We will create the p2p-intent-policy policy, which will be used for P2P payment intents. Its properties are:

• It is an access policy
• It extends the default-policy policy
• It will be applied only to intent-schema type records
• Its access policy is defined by the default-policy policy
• It adds the following access rules for the record it is applied to:
  • Bank circle members can read P2P intents: Any signer in the bank-circle circle can read intents with schema p2p-intent-schema if they are allowed to read any of the wallets involved in any claim of this intent as source or target (requires JWT bearer token).
  • Bank members can read related P2P intents: Any signer in the bank-circle circle can read intents with schema p2p-intent-schema if they are allowed to read any of the wallets involved in any claim of the thread that this intent is part of - as source or target (requires JWT bearer token).
• It is signed by the ach-signer signer, making ach-signer signer the owner of this policy.

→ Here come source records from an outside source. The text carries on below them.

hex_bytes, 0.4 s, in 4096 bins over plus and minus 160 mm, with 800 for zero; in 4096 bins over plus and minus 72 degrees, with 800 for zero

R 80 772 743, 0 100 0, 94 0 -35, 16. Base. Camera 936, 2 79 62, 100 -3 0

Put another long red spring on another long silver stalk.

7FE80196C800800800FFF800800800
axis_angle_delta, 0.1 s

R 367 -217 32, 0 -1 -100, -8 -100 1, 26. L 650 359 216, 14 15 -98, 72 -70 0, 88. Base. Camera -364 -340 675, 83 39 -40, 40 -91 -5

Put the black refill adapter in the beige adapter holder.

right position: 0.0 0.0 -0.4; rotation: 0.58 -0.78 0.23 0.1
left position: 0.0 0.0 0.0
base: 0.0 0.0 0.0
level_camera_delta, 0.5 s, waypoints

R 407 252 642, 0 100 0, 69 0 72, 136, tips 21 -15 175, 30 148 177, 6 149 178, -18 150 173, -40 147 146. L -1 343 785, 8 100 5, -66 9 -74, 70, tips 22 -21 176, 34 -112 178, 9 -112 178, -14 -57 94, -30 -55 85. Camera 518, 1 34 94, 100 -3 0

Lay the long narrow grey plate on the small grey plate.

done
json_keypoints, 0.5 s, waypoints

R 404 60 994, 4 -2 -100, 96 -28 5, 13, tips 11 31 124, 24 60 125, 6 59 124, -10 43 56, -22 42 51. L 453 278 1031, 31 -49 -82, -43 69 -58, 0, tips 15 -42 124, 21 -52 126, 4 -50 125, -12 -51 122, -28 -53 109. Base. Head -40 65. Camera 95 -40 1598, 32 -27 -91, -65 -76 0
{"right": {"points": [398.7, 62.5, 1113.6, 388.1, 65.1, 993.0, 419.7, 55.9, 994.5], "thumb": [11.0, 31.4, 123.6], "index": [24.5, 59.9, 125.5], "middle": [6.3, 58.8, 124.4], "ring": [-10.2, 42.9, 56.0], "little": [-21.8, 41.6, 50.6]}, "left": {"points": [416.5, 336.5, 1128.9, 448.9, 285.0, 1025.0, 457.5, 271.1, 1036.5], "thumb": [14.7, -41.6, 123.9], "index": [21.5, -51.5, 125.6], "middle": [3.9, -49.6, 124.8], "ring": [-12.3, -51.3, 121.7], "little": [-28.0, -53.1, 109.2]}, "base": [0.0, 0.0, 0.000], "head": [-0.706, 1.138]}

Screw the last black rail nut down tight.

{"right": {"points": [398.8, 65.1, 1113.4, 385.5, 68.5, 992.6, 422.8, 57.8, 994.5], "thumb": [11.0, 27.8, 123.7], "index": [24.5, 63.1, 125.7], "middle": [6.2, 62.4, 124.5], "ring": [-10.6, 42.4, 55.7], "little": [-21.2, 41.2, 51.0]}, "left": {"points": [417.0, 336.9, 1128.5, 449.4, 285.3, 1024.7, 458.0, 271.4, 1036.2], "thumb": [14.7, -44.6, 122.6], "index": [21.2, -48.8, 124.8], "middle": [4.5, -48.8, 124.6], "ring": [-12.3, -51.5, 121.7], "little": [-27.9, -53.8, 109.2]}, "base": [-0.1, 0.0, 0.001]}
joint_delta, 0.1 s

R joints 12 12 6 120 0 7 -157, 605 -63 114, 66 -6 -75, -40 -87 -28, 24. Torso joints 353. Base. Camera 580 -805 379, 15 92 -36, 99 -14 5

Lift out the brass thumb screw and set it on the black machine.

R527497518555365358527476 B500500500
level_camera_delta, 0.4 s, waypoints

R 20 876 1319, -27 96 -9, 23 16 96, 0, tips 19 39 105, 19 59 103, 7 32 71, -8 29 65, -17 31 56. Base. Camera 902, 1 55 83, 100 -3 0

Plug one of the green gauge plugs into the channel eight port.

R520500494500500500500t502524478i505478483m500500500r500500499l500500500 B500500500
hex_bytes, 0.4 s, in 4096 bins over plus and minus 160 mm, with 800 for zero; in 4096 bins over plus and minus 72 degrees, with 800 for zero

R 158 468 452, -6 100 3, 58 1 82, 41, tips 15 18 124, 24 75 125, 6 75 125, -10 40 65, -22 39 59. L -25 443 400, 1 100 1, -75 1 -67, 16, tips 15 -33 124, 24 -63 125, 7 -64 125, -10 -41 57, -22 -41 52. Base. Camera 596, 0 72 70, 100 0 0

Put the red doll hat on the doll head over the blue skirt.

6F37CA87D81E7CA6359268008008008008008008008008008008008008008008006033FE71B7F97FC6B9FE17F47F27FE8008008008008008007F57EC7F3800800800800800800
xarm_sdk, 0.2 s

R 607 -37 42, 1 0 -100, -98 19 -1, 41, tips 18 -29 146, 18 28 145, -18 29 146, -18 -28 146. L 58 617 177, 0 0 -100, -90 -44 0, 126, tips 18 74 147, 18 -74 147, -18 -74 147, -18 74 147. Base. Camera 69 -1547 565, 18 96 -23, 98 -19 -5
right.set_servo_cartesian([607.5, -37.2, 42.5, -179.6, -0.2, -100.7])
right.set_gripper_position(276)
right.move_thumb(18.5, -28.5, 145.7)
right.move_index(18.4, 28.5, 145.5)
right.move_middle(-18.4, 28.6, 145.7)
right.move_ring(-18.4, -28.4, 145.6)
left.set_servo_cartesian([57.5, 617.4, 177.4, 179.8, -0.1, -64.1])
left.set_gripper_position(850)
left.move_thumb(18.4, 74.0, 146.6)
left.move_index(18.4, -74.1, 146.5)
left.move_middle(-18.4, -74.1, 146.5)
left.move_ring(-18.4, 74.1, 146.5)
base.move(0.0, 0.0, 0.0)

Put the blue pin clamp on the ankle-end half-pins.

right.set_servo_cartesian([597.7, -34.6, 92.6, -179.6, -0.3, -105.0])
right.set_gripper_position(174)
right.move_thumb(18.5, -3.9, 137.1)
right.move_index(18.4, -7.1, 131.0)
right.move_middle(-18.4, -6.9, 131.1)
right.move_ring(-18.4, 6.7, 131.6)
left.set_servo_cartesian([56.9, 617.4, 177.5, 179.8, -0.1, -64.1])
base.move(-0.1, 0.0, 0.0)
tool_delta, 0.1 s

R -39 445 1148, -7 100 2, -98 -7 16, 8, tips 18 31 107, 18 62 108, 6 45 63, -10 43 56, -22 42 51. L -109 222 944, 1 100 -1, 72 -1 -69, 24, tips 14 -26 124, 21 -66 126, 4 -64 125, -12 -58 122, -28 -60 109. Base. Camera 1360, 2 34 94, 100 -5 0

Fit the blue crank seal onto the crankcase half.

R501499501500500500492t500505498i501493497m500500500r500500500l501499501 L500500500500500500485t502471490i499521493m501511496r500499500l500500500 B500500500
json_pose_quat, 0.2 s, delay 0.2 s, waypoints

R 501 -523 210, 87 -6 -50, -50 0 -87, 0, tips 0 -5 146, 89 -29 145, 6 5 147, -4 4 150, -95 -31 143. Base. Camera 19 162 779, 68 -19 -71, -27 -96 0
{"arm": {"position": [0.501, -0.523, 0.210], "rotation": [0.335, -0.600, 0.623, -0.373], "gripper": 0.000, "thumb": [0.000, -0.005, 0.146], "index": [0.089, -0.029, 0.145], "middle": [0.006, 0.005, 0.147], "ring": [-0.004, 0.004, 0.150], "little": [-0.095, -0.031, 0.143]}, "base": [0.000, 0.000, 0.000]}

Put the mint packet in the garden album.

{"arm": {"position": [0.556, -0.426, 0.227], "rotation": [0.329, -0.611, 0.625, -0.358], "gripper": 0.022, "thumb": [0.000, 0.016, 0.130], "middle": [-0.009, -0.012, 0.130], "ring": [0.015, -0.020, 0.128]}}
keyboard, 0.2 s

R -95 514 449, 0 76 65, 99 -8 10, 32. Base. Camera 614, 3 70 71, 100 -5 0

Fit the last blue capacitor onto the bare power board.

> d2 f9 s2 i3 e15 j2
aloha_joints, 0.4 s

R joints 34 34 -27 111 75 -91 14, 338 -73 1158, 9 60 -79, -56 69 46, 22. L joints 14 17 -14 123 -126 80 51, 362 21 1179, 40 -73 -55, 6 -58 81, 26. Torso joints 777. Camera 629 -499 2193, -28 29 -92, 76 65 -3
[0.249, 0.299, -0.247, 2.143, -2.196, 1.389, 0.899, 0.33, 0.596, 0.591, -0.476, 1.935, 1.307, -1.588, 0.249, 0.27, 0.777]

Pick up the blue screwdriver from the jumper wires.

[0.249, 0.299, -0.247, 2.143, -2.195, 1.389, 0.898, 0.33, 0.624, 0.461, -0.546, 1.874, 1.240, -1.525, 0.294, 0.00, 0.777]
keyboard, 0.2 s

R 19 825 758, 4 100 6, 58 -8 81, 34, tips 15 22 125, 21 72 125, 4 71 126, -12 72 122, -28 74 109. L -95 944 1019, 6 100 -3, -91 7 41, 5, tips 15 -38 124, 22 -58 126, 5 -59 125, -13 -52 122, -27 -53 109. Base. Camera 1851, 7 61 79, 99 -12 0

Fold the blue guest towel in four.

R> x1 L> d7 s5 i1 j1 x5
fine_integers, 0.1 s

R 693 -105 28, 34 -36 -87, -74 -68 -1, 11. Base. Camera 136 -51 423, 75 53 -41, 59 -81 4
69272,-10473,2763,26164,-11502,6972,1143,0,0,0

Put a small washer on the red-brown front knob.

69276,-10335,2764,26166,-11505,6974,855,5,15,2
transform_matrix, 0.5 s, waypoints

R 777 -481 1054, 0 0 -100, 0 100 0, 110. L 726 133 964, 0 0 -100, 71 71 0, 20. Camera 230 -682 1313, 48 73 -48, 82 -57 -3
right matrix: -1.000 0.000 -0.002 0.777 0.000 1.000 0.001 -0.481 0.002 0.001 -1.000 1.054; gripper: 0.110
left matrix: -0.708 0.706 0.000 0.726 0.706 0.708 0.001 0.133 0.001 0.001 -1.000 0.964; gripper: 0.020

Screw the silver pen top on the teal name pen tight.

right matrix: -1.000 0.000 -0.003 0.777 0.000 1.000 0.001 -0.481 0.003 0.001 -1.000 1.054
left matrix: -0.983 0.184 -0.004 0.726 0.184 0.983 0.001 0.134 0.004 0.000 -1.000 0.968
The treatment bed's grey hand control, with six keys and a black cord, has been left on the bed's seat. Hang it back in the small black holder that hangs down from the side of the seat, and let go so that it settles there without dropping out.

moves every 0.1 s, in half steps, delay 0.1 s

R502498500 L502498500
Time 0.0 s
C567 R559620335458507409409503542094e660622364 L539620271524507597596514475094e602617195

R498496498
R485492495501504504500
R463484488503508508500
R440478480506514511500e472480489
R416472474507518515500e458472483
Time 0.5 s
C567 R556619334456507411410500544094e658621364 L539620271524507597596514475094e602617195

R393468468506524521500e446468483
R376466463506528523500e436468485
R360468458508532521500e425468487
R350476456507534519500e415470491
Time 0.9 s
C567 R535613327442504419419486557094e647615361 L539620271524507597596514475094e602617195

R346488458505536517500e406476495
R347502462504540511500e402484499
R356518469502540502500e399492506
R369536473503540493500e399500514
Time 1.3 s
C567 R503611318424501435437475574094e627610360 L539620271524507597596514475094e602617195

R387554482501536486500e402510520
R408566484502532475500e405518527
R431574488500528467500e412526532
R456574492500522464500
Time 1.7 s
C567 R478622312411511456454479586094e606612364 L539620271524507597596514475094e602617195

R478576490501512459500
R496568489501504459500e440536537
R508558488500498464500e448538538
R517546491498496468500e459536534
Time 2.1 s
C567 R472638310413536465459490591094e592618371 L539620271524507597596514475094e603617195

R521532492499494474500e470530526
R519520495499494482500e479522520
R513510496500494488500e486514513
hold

To create the policy, download the intents-policy.json layout file and apply it.

Initial intents

Now that we have the policies and schemas defined, we can create the initial intents which will be used to create the initial money in the ledger. All intents have the following properties:

• Signed by the ach-signer signer, making ach-signer signer the owner of these intents.
• Schema intent-schema is used for all intents.
• Policy default-policy is used for all intents.

Following intents will be created:

• issue_money_usd_ach - intent to issue 10,000,000.00 US dollars to the ach-wallet wallet.
• issue_money_dop_ach - intent to issue 10,000,000.00 Dominican pesos to the ach-wallet wallet.
• issue_money_usd_tesla - intent to issue 1,000,000.00 US dollars to the tesla-wallet wallet.
• issue_money_dop_tesla - intent to issue 5,000,000.00 Dominican pesos to the tesla-wallet wallet.
• issue_money_usd_minka - intent to issue 1,000,000.00 US dollars to the minka-wallet wallet.
• issue_money_dop_minka - intent to issue 5,000,000.00 Dominican pesos to the minka-wallet wallet.

To create the initial intents, download the intents.json layout file and apply it.